Cependant, c’est le candidat désigné par Donald Tusk, Rafał Trzaskowski, maire de Varsovie, qui est actuellement en tête des sondages. Le responsable politique s’est déjà présenté à l’élection présidentielle de 2020, perdant de peu face à Andrzej Duda au second tour.
La précédente présidentielle a montré que, malgré l’objectif commun d’éloigner le parti Droit et Justice du pouvoir, les disparités persistent au sein de la coalition au pouvoir, la Coalition civique (KO).
Alors que la Coalition civique de Donald Tusk souhaitait désigner un candidat commun, seuls deux des quatre partis de la coalition ont approuvé Rafał Trzaskowski.
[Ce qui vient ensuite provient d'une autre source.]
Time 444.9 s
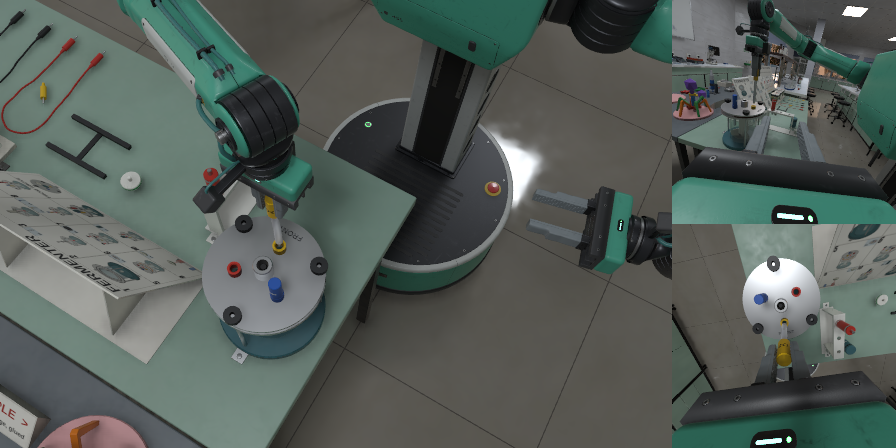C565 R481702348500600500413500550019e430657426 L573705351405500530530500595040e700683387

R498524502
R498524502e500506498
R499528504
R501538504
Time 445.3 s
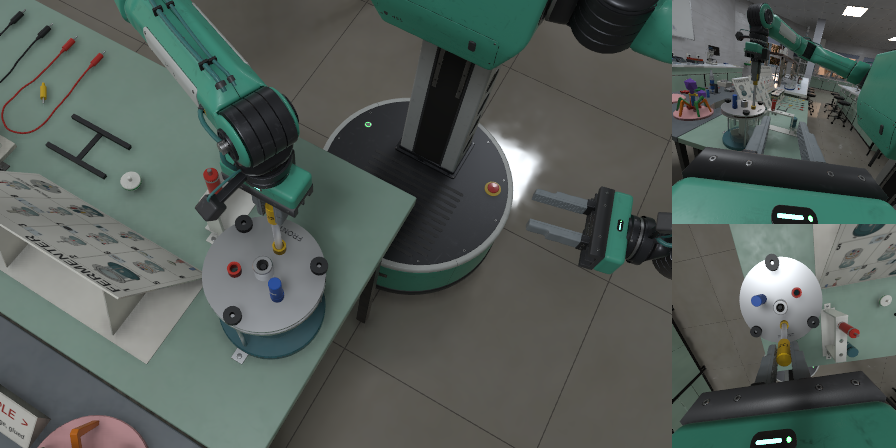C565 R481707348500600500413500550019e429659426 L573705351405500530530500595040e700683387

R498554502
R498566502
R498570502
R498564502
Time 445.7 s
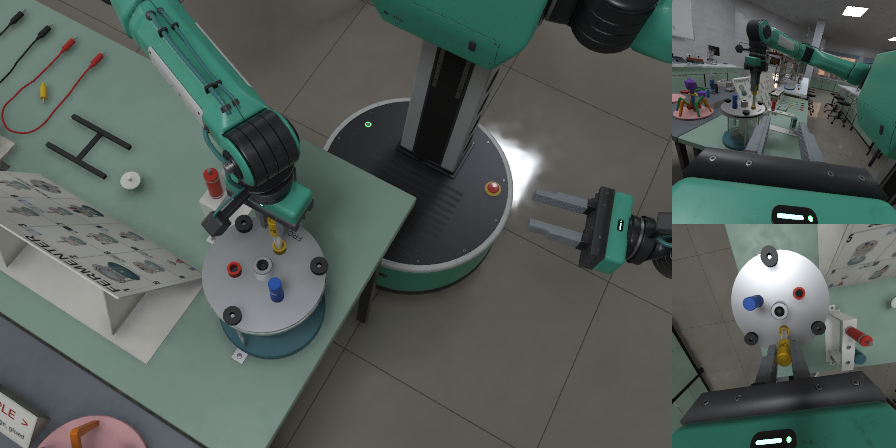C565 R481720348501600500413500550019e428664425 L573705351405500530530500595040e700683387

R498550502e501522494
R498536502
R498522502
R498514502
Le dirigeant du parti Pologne 2050 (Renew) et président du parlement, Szymon Hołownia, a annoncé sa candidature le mois dernier, et le Parti paysan polonais (Parti populaire européen) a décidé de le soutenir. La Gauche (Socialistes et Démocrates européens) a pour sa part désigné sa sénatrice, Magdalena Biejat, comme candidate. Il s’agit de la seule femme en lice.
Donald Tusk aura-t-il les pleins pouvoirs ?
Pour le Premier ministre, l’élection présidentielle de mai est cruciale, car elle peut lui donner les pleins pouvoirs en Pologne — ce dont il a bénéficié pendant la majeure partie de son précédent mandat de Premier ministre, lorsque Bronisław Komorowski (Plateforme civique) était président entre 2010 et 2015.
Depuis que la coalition dirigée par Donald Tusk est arrivée à la tête de l’exécutif il y a un an, le président Andrzej Duda, qui a souvent été accusé de favoriser le PiS, s’est opposé à des politiques gouvernementales clés, notamment celles visant à restaurer l’indépendance du système judiciaire du pays. Il a opposé son veto à des lois ou les a renvoyées au tribunal constitutionnel — dominé par le parti d’opposition. Un président du camp politique de Donald Tusk pourrait donc faciliter l’approbation de ce type de politiques.
Le scrutin est également important pour le PiS, qui défend son dernier bastion, à savoir la présidence du pays, face au camp de Donald Tusk.
Une victoire de Karol Nawrock — bien que peu probable — prouverait non seulement que le parti est toujours capable de gagner, mais préparerait également le terrain pour sa lutte en vue de reprendre le pouvoir en Pologne lors des élections générales de 2027.
« L’élection de 2025 serait la plus importante pour la Pologne depuis la chute du communisme en 1989 », a affirmé Mirosław Oczkoś.
Selon l’expert, le scrutin présidentiel décidera de l’avenir des deux principaux poids lourds politiques du pays : Donald Tusk et le président du parti Droit et Justice, Jarosław Kaczyński, dont les partis ont dominé la scène politique polonaise au cours des deux dernières décennies.
Cependant, malgré les sondages actuels, « personne ne devrait supposer que ces élections sont gagnées d’avance », avertit l’expert, qui souligne que Karol Nawrocki a encore une chance de l’emporter.